Exception learning. New dialogs or errors encountered at runtime trigger capture of corrective strategies (e.g., retry, alternate path), which are merged into model 150 and propagated via repository 160.
Optimization. The system may reorder steps, coalesce redundancies, or parallelize independent tasks when safe, based on aggregated execution outcomes.
Fleet sharing. Improvements learned by one bot instance become available to others via repository synchronization.
Sensitive values (passwords, PII) are masked during capture; secrets are retrieved at runtime from a credential vault; screenshots can be redacted by policy; and logs support role-based access.
Embodiments run on general-purpose computers and/or servers; components may be co-located or distributed. A non-transitory computer-readable medium stores instructions that, when executed, implement the methods herein.
A preferred embodiment uses: (i) Transformer-based sequence modeling (12-layer encoder with positional encoding over action tokens and UI-state embeddings); (ii) a CV stack with OCR and a GUI-element detector fine-tuned from a general object-detection backbone on annotated screen images; (iii) hybrid element fusion that scores candidates using a weighted sum of CV similarity and DOM/accessibility attributes; (iv) anomaly handlers prioritizing low-risk retries, then alternate locators, then user cueing; and (v) repository-driven A/B evaluation of model updates before fleet rollout. Hyperparameters and training recipes are selected to maximize recall of target elements at given latency constraints.

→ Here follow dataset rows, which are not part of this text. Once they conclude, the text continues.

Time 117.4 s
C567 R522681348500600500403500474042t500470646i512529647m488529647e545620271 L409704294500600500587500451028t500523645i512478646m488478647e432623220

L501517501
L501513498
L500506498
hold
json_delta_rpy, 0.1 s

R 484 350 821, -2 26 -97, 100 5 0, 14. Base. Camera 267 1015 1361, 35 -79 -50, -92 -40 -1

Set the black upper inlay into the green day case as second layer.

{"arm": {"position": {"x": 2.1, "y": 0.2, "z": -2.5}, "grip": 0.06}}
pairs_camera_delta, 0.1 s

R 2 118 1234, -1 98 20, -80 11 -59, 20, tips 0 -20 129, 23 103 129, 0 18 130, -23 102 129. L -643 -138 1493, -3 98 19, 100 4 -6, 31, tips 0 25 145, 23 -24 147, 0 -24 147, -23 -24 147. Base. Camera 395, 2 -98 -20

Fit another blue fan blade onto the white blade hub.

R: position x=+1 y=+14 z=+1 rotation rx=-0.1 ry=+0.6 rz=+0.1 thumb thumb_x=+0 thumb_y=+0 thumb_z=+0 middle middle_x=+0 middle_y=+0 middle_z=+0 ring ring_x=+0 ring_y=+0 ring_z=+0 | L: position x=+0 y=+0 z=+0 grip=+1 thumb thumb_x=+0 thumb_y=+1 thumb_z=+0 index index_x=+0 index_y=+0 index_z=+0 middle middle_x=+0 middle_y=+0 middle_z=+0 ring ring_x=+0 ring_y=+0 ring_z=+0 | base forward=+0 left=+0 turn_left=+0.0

Sequence learners can be LSTM or GRU; CV may rely on template matching where ML is unavailable; the system may prefer native APIs where present and fall back to CV elsewhere; and on-device, edge, or cloud training may be used depending on privacy and performance needs.
Unlike systems that only mine logs or only add CV selectors, this platform integrates context-aware segmentation, deep sequence learning, cross-platform hybrid element binding, and a closed feedback loop that updates both models and task definitions from runtime experience.
1. A computer-implemented method for automatically learning and executing a user workflow across one or more applications, the method comprising: capturing images of a graphical user interface during performance of the user workflow and retrieving user-interface element information via operating-system or application programming interfaces; analyzing, by a computer-vision module, the images and the user-interface element information to recognize user-interface elements; monitoring and recording user input actions associated with the recognized user-interface elements; training or configuring a machine-learning model using the recorded actions in sequence to learn an ordered sequence of actions constituting the user workflow; automatically determining, via contextual analysis of the sequence of actions and interface states, boundaries that divide the sequence into one or more discrete reusable tasks; storing a representation of the ordered sequence of actions for each discrete task; and automatically executing at least one of the discrete tasks on a target computing environment by programmatically interacting with the recognized user-interface elements, including detecting an execution anomaly and, in response, adjusting execution using an alternative action or updated element identifier, and updating the machine-learning model based on the adjusted execution.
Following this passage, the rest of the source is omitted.